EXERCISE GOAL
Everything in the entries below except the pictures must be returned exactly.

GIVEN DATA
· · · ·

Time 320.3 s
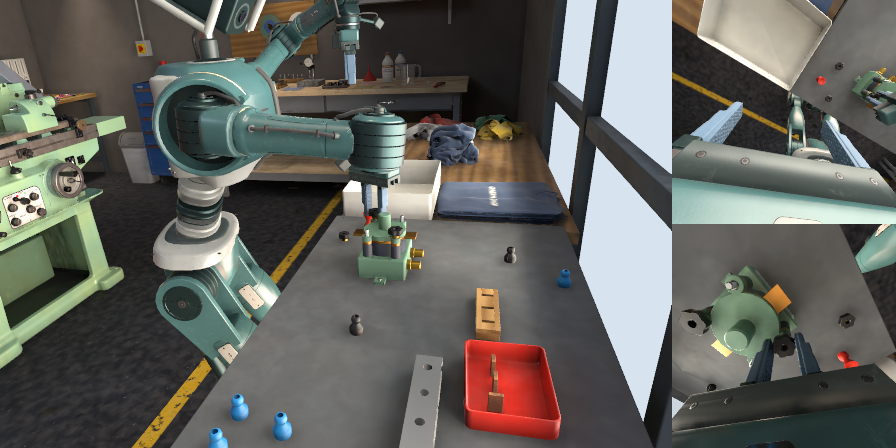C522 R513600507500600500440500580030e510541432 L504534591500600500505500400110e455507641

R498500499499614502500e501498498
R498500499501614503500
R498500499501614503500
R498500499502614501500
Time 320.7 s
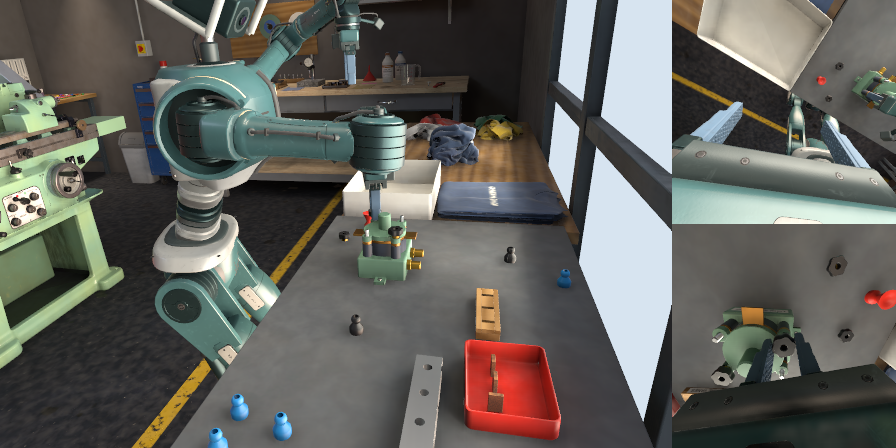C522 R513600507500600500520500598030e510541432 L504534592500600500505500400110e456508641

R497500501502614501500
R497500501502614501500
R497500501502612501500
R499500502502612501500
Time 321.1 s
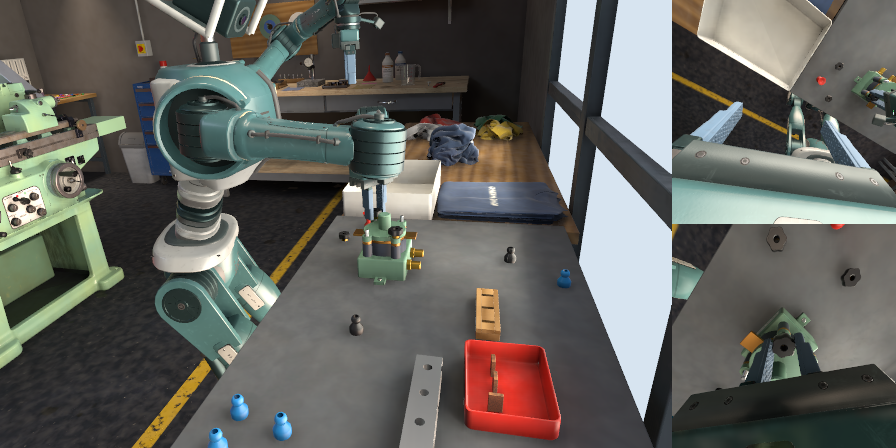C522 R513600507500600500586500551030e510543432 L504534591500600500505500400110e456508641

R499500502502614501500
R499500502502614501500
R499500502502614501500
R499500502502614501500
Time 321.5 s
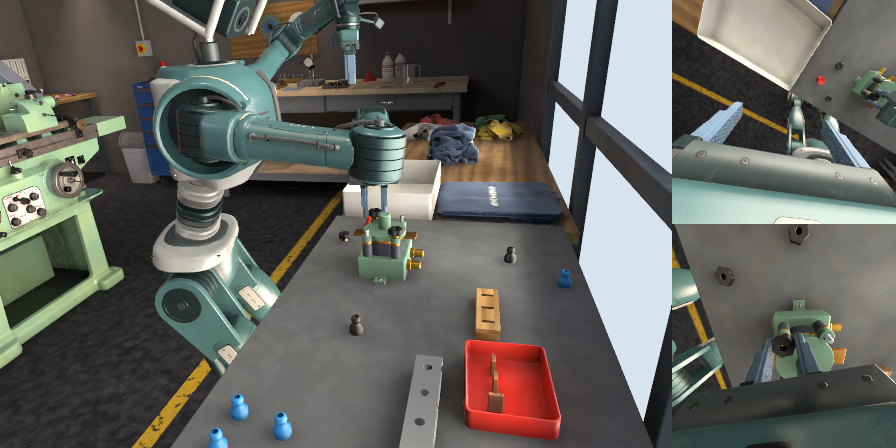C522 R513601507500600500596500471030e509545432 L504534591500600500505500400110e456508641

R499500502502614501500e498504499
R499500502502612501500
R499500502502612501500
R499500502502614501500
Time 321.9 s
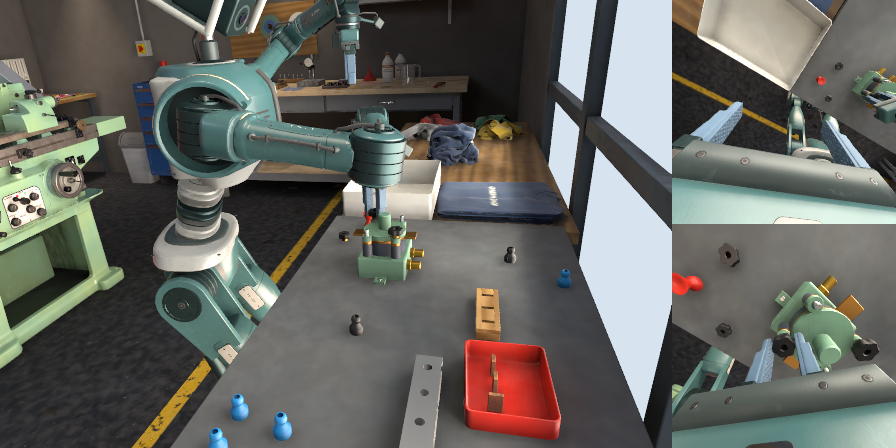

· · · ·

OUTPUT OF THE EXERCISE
Time 320.3 s
C522 R513600507500600500440500580030e510541432 L504534591500600500505500400110e455507641

R498500499499614502500e501498498
R498500499501614503500
R498500499501614503500
R498500499502614501500
Time 320.7 s
C522 R513600507500600500520500598030e510541432 L504534592500600500505500400110e456508641

R497500501502614501500
R497500501502614501500
R497500501502612501500
R499500502502612501500
Time 321.1 s
C522 R513600507500600500586500551030e510543432 L504534591500600500505500400110e456508641

R499500502502614501500
R499500502502614501500
R499500502502614501500
R499500502502614501500
Time 321.5 s
C522 R513601507500600500596500471030e509545432 L504534591500600500505500400110e456508641

R499500502502614501500e498504499
R499500502502612501500
R499500502502612501500
R499500502502614501500
Time 321.9 s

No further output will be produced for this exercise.